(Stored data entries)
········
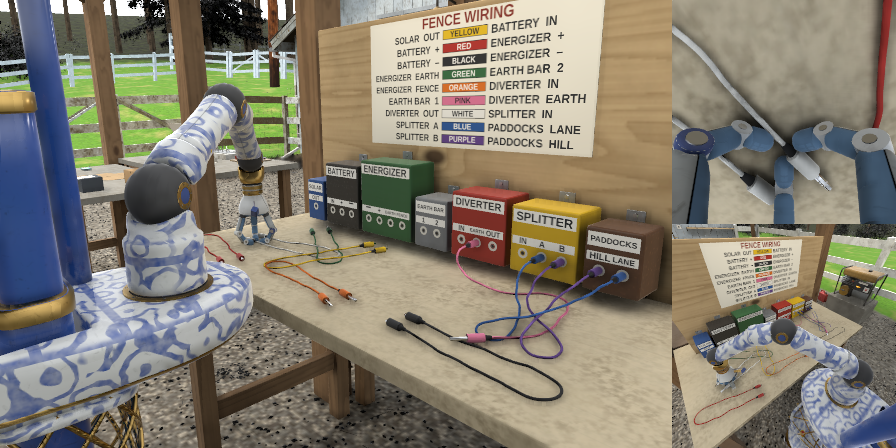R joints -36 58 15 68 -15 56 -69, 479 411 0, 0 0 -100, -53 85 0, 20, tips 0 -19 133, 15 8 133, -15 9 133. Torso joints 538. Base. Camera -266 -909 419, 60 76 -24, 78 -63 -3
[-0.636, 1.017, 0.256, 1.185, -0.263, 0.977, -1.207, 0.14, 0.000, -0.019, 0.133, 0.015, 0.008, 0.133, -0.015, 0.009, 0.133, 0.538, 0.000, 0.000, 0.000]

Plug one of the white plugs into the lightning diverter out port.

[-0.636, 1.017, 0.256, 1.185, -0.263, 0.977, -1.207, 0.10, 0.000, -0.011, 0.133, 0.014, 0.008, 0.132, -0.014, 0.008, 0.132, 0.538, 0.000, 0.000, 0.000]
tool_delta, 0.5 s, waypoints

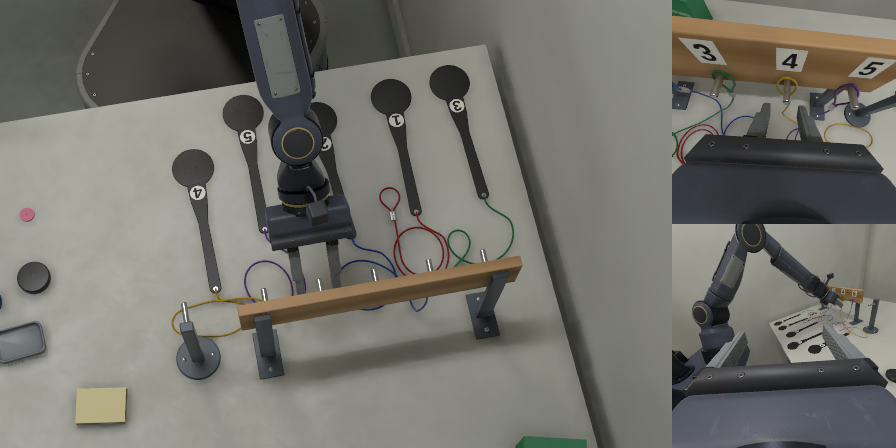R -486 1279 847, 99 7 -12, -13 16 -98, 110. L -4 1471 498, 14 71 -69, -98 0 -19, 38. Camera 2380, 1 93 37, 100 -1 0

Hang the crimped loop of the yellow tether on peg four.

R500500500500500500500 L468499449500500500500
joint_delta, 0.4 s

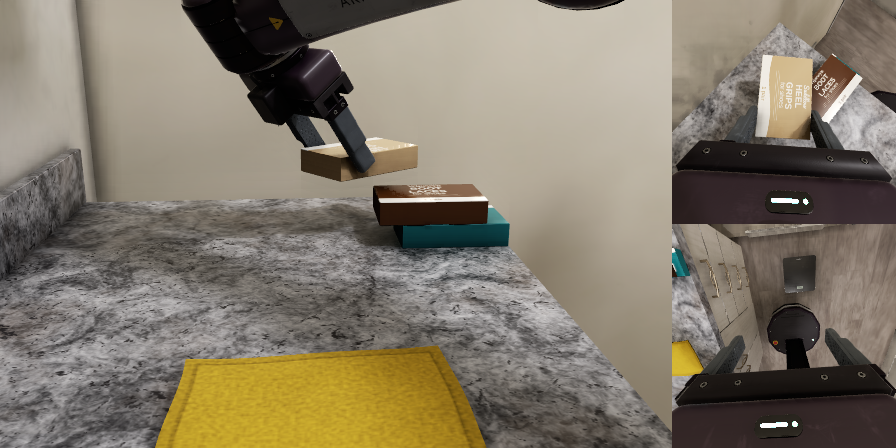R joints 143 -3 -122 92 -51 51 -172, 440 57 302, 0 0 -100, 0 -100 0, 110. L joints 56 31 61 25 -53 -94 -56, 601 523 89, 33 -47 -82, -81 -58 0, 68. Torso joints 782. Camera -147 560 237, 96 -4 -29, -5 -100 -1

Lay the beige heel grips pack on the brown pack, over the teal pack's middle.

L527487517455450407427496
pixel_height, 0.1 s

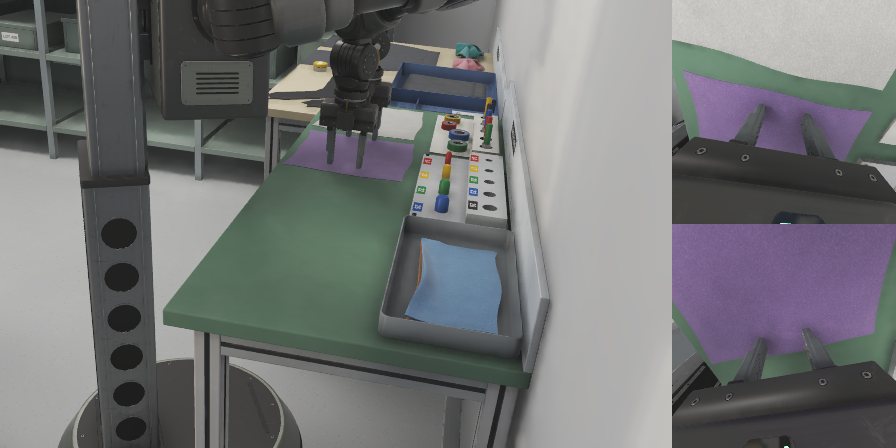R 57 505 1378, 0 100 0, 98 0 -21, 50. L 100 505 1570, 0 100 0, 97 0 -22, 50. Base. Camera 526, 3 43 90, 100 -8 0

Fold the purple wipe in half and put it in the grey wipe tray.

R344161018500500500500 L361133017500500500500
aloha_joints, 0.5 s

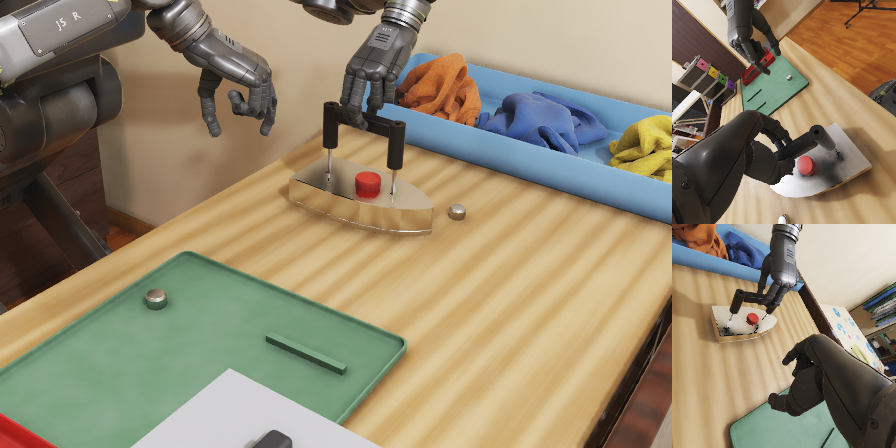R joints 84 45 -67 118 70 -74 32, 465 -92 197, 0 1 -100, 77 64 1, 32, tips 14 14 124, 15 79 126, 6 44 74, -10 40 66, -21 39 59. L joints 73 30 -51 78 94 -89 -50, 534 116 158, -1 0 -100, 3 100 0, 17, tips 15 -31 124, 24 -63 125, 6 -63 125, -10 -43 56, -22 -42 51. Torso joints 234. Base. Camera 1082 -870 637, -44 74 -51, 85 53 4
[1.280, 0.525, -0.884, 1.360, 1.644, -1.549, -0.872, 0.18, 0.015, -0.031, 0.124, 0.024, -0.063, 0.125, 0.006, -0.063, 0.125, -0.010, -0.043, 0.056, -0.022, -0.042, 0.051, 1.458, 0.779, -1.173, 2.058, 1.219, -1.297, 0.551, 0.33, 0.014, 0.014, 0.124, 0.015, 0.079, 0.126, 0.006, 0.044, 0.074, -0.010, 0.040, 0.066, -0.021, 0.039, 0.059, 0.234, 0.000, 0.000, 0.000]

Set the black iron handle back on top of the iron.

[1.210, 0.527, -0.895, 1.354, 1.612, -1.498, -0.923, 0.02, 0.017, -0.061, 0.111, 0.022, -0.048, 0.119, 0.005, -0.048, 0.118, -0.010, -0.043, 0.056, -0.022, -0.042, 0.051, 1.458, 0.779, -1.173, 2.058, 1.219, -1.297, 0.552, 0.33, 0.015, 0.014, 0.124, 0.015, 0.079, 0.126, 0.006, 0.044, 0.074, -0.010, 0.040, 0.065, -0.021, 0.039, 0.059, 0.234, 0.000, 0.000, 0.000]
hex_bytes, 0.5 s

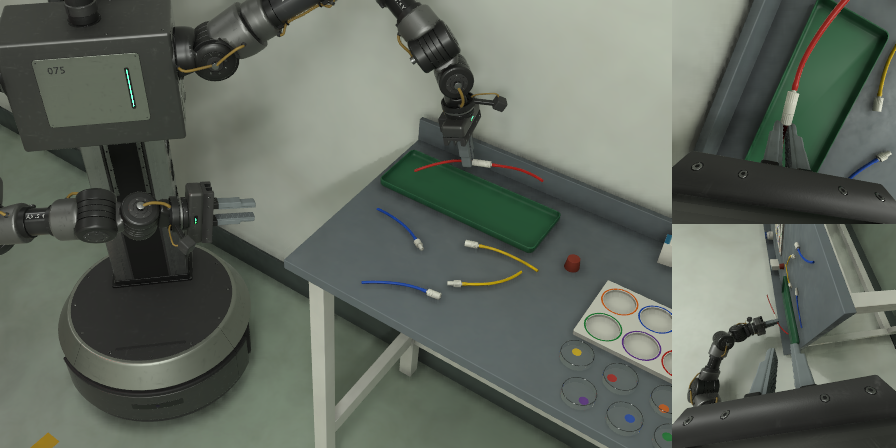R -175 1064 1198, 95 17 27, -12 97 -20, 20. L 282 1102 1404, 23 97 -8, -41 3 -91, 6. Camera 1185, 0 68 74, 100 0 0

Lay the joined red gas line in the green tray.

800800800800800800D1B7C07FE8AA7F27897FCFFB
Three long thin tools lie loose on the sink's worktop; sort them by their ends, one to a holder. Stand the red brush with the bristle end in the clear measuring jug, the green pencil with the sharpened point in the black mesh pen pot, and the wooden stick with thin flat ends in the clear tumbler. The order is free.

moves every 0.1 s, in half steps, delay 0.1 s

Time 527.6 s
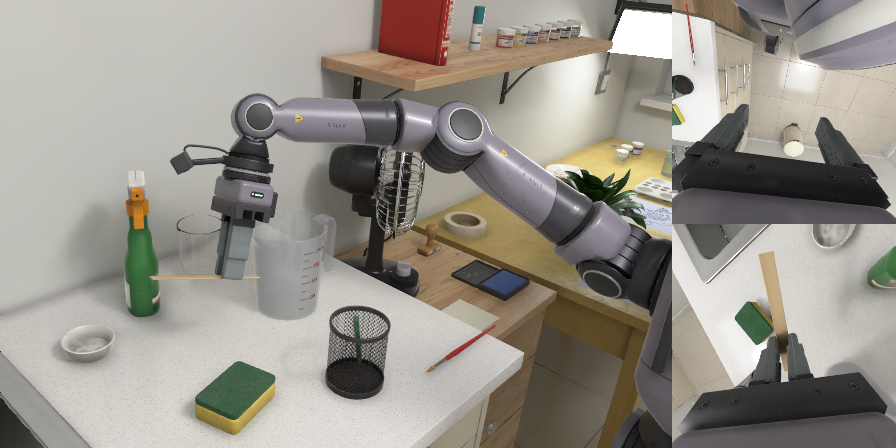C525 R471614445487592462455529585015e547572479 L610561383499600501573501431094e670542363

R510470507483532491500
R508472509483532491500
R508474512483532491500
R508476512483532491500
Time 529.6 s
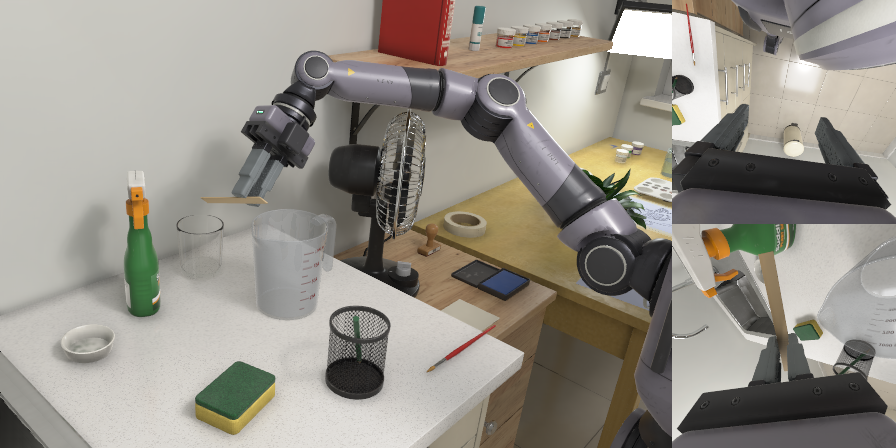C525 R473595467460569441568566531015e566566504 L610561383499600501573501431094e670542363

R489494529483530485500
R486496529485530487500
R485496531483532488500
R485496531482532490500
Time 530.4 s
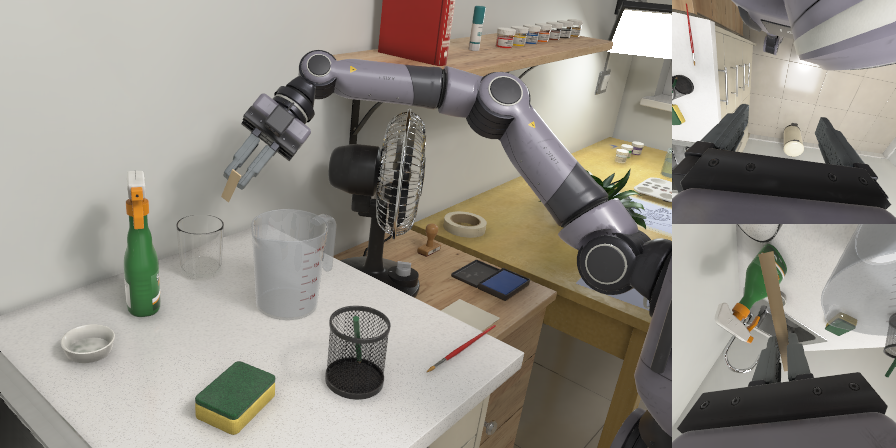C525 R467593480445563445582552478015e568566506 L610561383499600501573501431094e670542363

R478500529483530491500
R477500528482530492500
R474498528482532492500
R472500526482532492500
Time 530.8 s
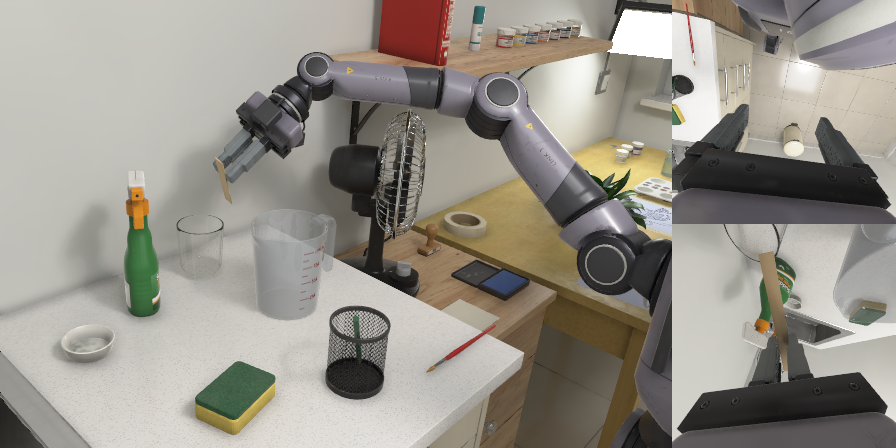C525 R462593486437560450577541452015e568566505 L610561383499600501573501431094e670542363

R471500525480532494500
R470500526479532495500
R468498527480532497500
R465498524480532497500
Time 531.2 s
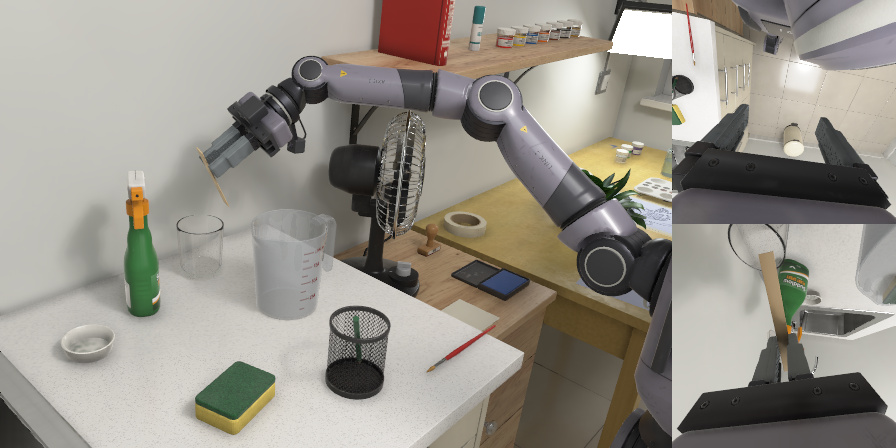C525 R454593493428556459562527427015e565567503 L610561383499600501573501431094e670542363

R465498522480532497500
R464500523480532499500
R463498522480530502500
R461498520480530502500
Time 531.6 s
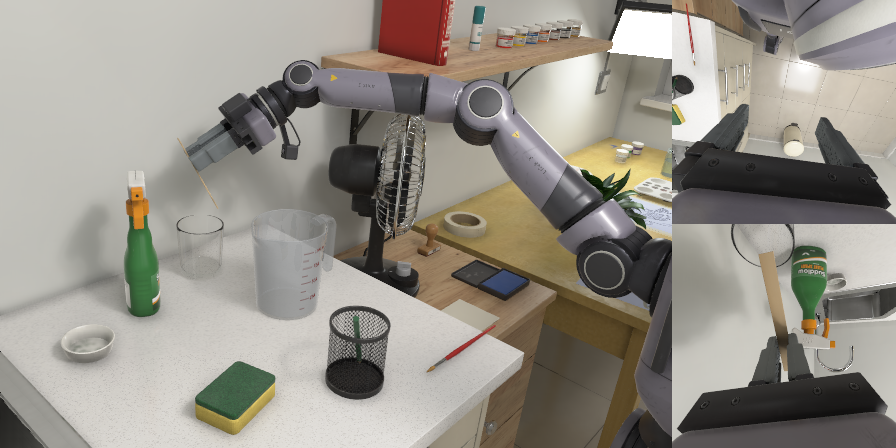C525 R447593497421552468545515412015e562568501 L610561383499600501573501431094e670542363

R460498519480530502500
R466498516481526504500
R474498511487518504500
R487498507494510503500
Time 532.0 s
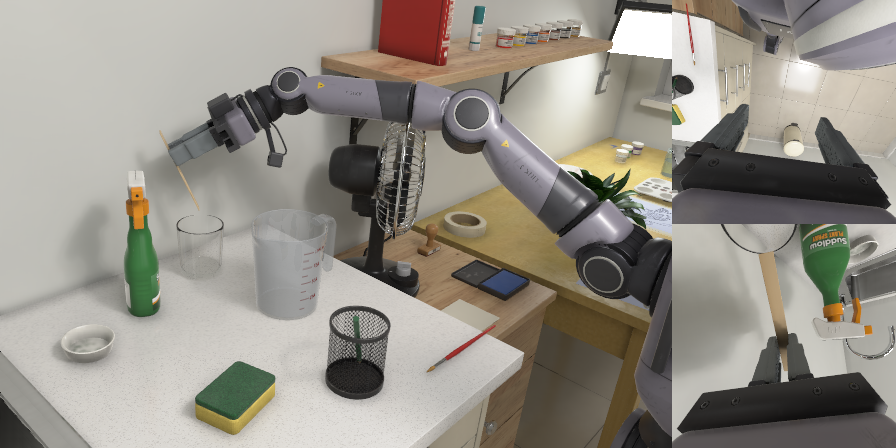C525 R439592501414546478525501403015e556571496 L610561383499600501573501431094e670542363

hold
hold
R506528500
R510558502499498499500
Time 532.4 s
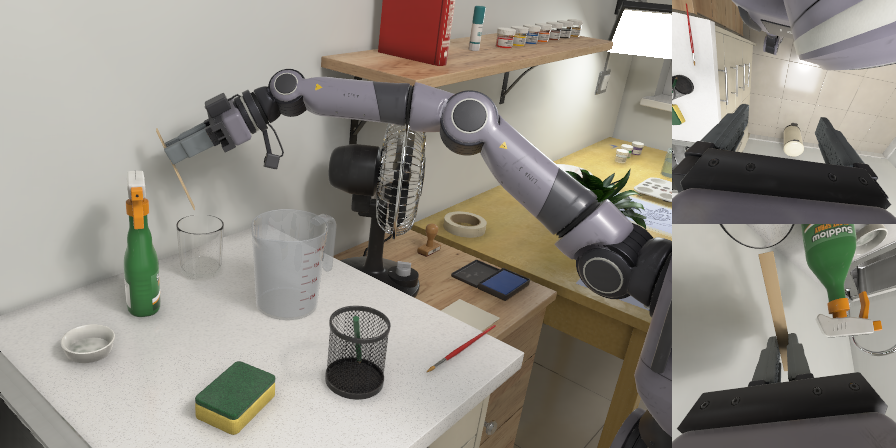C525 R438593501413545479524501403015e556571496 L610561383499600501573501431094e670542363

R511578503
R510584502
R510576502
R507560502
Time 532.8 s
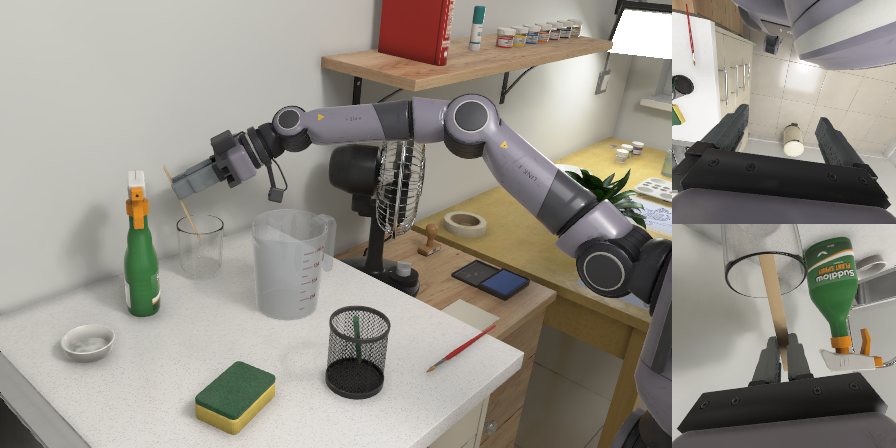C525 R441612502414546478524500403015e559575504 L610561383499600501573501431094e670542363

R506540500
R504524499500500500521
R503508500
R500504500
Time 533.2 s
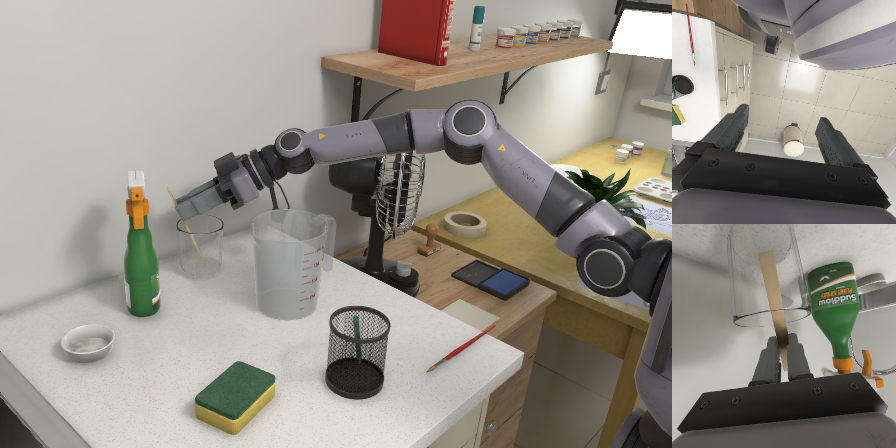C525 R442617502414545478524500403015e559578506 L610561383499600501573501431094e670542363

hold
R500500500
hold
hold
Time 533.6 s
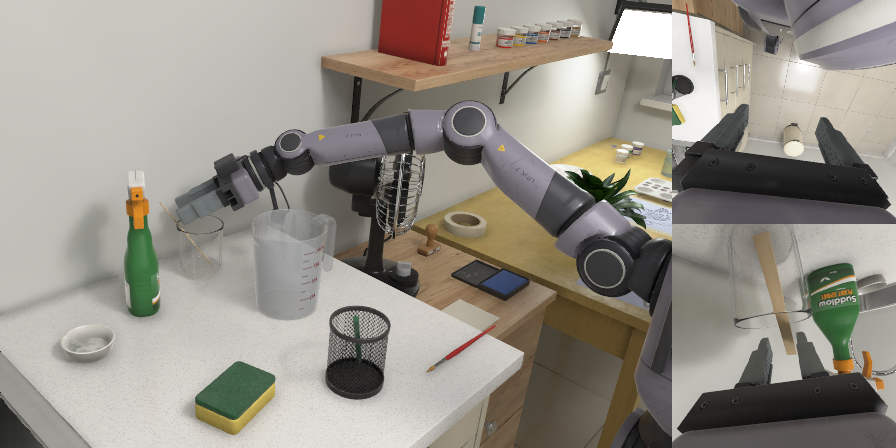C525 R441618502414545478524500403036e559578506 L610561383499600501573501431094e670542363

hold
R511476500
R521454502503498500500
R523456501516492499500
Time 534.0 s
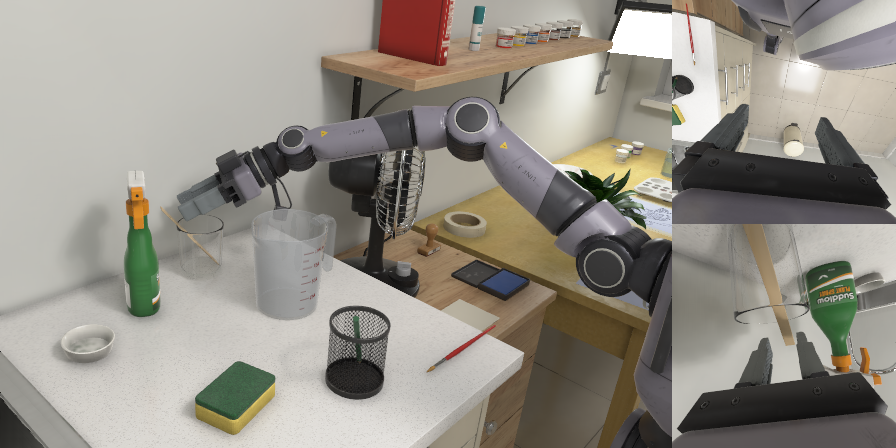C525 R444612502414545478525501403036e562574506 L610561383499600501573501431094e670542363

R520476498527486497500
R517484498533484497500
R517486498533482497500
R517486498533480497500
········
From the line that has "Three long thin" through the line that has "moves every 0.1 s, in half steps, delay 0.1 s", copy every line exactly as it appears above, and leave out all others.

Three long thin tools lie loose on the sink's worktop; sort them by their ends, one to a holder. Stand the red brush with the bristle end in the clear measuring jug, the green pencil with the sharpened point in the black mesh pen pot, and the wooden stick with thin flat ends in the clear tumbler. The order is free.

moves every 0.1 s, in half steps, delay 0.1 s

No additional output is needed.